The first week of this month was the Babylonian New Year’s celebration. This is speculation on my part, but it seems likely that this is where the idea of Nissan as the beginning of the year comes from. Pre-Babylonian exile, the months of the Jewish year were numbered rather than named, and the numbering started in the spring. Yet now Nissan is called the new year for the months, and Tishrei in the new year for the year. In the Babylonian calendar, Nissan is the beginning of the year and of the first half-year, and Tishrei was that beginning of the second half-year. That these months are both considered new years in the Jewish calendar is too much of a coincidence.

Bel, known as Baal in Israel, is not really a name but a title. It means “lord” and refers to Marduk, first amongst the gods in the Babylonian, and later Persian, pantheon. Bel Marduk has the distinction of being both the most vilified god in tanach and of being Mordechai HaTzadik’s namesake.

Babylonian: Āru / Ayaru - Bull or Herd, Prosperity. Presided over by Ea, the Babylonian name for the (earlier) Sumerian god Enki, the god of life. Originally the god of water, Enki is often depicted with the Tigris and Euphrates rivers flowing from his shoulders.
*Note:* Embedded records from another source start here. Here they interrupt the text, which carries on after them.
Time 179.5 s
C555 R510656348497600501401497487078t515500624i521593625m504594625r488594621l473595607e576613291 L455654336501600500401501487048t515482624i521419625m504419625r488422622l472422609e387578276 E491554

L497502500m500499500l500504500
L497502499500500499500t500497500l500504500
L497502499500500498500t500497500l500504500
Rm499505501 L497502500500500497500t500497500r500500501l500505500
Babylonian: Simanu - Brick-making. Presided over by Sin, the god of the moon, after the conflation of the Semitic god Sin with the Sumerian god Nanna. Interestingly, the main centers of Sin worship were Ur and Haran, both cities which figure prominently in Avraham’s story: the first as his birthplace and the second as his long-time adopted home.

Babylonian: Dumuzu – Babylonian name of the god known in Hebrew as Tammuz. The only month to share its name with a god. Originally the god of vegetation and later of the sun, Tammuz must spend six months a year in the underworld, a mythical explanation for winter. According to the myth, his wife, Inanna, descended to the underworld to visit her sister, Ereshkigal. Once there, Inanna sat on her sister’s throne, and immediately became a corpse. To return to the world of the living, Inanna had to find someone to take her place in the underworld. Tammuz agreed to exchange himself for her, but had second thoughts and was hidden by his sister, Geshtinana. Demons were sent to find him and drag him to the underworld. Eventually an arrangement was agreed to where Tammuz and Geshtinana each spend six months in the underworld.
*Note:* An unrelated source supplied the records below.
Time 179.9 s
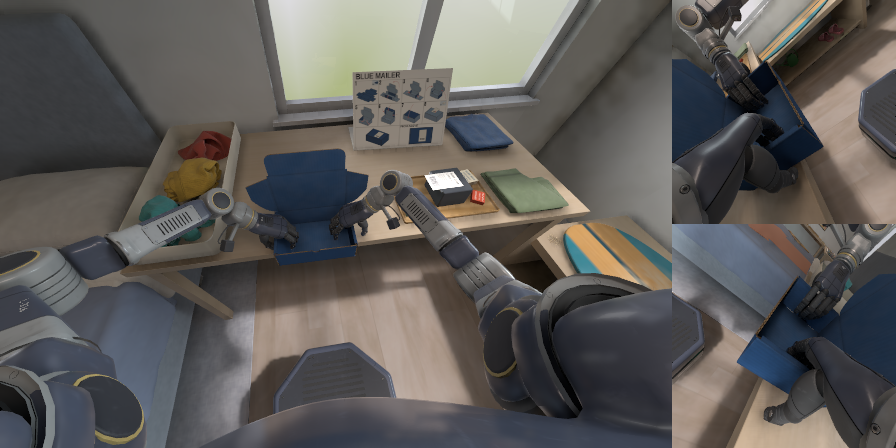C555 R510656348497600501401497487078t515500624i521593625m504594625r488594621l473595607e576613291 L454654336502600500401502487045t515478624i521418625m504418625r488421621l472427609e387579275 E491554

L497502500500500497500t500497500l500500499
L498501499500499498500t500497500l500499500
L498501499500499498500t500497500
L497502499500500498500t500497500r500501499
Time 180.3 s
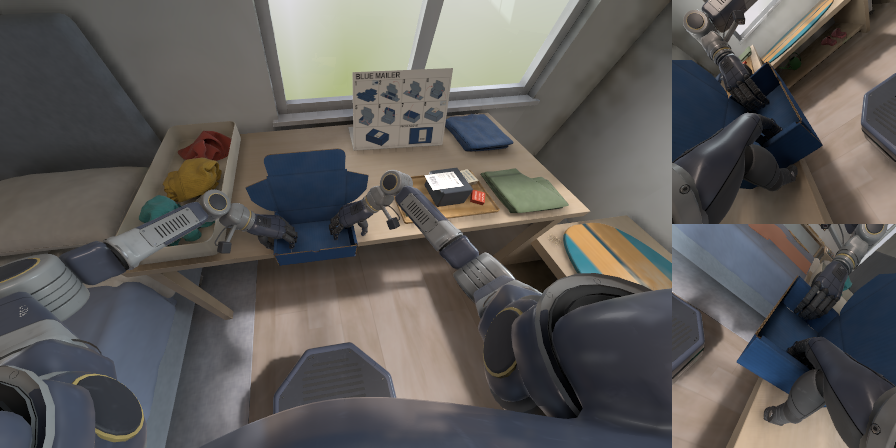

The month of Tammuz, during which the summer solstice fell and the days began to get shorter, marked Tammuz’s annual death and descent to the underworld. It was a time of ritualistic mourning in the ANE. Tammuz’s annual funeral was a week-long Babylonian holiday.
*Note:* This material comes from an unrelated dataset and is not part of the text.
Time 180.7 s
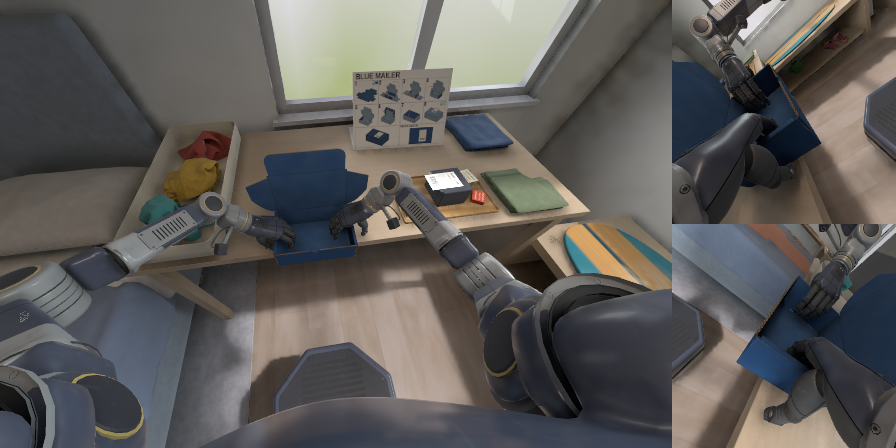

According to Chazal, the name Tammuz was kept despite being the name of a pagan god deliberately to remind us of the bad things that happen as a result of avoda zara – as attested to by the breach of Yerushalayim’s walls on the 9th of Tammuz, the disruption of the avoda in the Beis HaMikdash on the 17th, and the annual “three weeks” period, starting on sheva assur b’Tammuz, during which we observe mourning rituals and there is supposedly an increased danger of bad things happening.

Is it a coincidence, though, that there was a widespread tradition of mourning during Tammuz, and that the Jewish people just happen to have their own, independent reason for mourning at the exact same time? Or is it more likely that we today are observing during sheva assur b’Tammuz and the three weeks the last vestiges of the ancient mourning rites for the annual death of Tammuz?

Babylonian: Abu – Fire.

Discussed above.

Babylonian: Tashritu – Beginning. The beginning of the second half-year of the Babylonian calendar. Presided over by Shamash, the Mesopotamian god of the sun and the likely origin of the Hebrew word “shemesh.”

Babylonian: Arachsamna - Eighth month. Presided over by Marduk, here going by his name rather than his title.

Babylonian: Kislimu (meaning uncertain). Presided over by Nergal, a god of the sun as it appears during specific times of day and of the year.

Babylonian: Tebetu – Violent rain. Presided over by Papsukkal, the messenger god.

Babylonian: Shabatu – Rain.

Babylonian: Adaru – Threshing time. Presided over by Erra, an Akkadian plague god, also responsible for political confusion (perhaps like that found in the Purim story?).